S’ajoute un attachement tout ce qu’il y a de subjectif. Trente ans, quoi, ça crée des liens. Une BD que j’ai découverte à l’adolescence, période charnière s’il en est, il en reste toujours quelque chose. Un parfum de nostalgie…
Première fois que j’ai mis le nez dans les Chroniques, c’était en 1989, j’avais 13 ans. Plusieurs planches du premier tome avaient été reproduites en encart d’un numéro du magazine Casus Belli (fondé par le même François Marcela-Froideval en 1980). En les voyant, je m’étais dit “wow !” et j’avais foncé chez mon libraire acheter Le Signe des ténèbres. Depuis la série m’accompagne sans qu’on sache trop qui d’elle ou de moi a vu grandir l’autre.
Les Chroniques de la Lune Noire sont toujours rattachées dans mon esprit à cette époque d’insouciance, la dernière avant que ne démarre ce voyage au bout de la nuit qu’est la vie adulte pour un autiste. Le temps béni du jeu de rôle sur table, avec beaucoup d’Advanced Dungeons & Dragons, l’inspiration majeure desdites Chroniques. Ce Signe des ténèbres et les six volumes suivants font partie d’un tout lié à l’ambiance de cette période, à la construction d’un pan énorme de mon imaginaire, à la découverte d’une tripotée d’auteurs cités dans les magazines de JdR (Casus et Dragon), à l’écriture de mes premières vraies nouvelles. Toutes choses qui font encore partie de mon quotidien aujourd’hui.
D’où un rapport pas toujours très objectif aux Chroniques de la Lune Noire, très marqué par l’affectif, où l’émerveillement et la déception sont surressentis. Comme un ado, quoi.

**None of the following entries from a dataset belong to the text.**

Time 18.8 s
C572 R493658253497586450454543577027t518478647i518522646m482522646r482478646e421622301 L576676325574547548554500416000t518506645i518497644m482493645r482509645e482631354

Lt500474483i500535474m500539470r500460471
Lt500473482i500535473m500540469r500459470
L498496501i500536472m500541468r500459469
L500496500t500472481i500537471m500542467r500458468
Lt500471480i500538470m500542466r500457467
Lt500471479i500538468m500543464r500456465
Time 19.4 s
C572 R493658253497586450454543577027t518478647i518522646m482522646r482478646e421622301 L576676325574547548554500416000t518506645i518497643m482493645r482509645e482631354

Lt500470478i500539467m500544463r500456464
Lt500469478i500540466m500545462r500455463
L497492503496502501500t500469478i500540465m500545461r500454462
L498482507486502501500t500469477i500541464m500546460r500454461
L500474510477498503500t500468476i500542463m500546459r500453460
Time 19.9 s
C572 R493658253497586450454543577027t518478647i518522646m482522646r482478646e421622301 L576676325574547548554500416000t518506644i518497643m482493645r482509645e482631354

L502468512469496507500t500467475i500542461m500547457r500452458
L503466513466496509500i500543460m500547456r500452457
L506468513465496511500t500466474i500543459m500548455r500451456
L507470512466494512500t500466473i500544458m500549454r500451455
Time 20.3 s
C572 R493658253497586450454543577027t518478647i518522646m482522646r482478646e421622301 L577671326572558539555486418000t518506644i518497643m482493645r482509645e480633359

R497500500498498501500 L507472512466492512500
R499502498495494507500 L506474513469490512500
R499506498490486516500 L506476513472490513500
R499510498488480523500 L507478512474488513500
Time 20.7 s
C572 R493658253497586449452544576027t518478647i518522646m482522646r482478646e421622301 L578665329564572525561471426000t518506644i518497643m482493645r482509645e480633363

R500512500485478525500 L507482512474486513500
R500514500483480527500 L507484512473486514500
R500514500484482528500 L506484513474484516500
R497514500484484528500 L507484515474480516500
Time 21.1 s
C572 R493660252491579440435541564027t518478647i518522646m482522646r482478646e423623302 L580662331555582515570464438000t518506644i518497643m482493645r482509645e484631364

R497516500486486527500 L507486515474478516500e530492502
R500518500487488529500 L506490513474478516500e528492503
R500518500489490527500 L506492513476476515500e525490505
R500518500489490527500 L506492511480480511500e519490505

Dans tous les cas, elle reste une série de cœur.
L’univers de la Lune noire
Opus I – Les Chroniques de la Lune Noire
0 – En un jeu cruel (2011)
1 – Le Signe des Ténèbres (1989)
2 – Le Vent des Dragons (1990)
3 – La Marque des Démons (1991)
4 – Quand sifflent les serpents (1992)
5 – La danse écarlate (1994)
6 – La Couronne des ombres (1995)
7 – De vents, de jade et de jais (1997)
8 – Le Glaive de justice (1999)
9 – Les Chants de la négation (2000)
10 – L’Aigle foudroyé (2002)
11 – Ave Tenebræ (2003)
12 – La Porte des Enfers (2005)
13 – La Prophétie (2006)
14 – La Fin des temps (2008)
HS – L’Empire de la Négation (2013)
=> Chronique de la saison 1
Opus II – Terra Secunda
15 – Terra Secunda (Livre 1/2, 2012)
16 – Terra Secunda (Livre 2/2, 2014)
17 – Guerres ophidiennes (2015)
18 – Le Trône d’Opale (2017)
19 – Une semaine ordinaire (2018)
20 – Une porte sur l’enfer (2019)
21 – Sic Transit Gloria Mundi (2021)
=> Chronique de la saison 2
Opus III – Chroniques du Trône d’Opale
Annoncé dans la liste des titres du cycle à la fin du tome 19.
Les Arcanes de la Lune Noire
1 – Ghorghor Bey (2001)
2 – Pile-ou-Face (2007)
3 – Parsifal (2010)
4 – Greldinard, Première époque (2017)
5 – Greldinard, Seconde époque (annoncé pour 2022)
=> Chronique des Arcanes
Methraton
1 – Le Serpent (2001)
2 – Le Crâne (2003)
3 – Pharaon (2006)
=> Chronique de Methraton
Romans
Novélisation par Jeanne-A Debats & François Froideval
1 – De Gueules (2021)
2 – De Sinople (2022)
=> Détournement
Aux BD s’ajoutent :
– un RTS : Chroniques de la Lune noire, 1999, Cryo Interactive ;
– un wargame avec figurines : Le Retour des Dieux, Chroniques de la Lune Noire, 2004, Ilyad Games ;
– un MMORPG au parcours chaotique : Black Moon Chronicles: Winds of War, sorti en 2002 chez Vircom, abandonné, repris en 2008 par AmalGame-Online, puis en 2012 par Bruma Studios, et semble-t-il définitivement abandonné en 2016 ;
– un MMORPG au développement nébuleux : The Chronicles of Black Moon: Battle songs annoncé comme “soon” en 2006 par Digiland Entertainement et sur lequel personne n’a jamais eu la moindre info ;
– un wargame (Ave Tenebrae, 1986) et son extension (Fiefs et Empires, 1988), seul produit dérivé que je possède.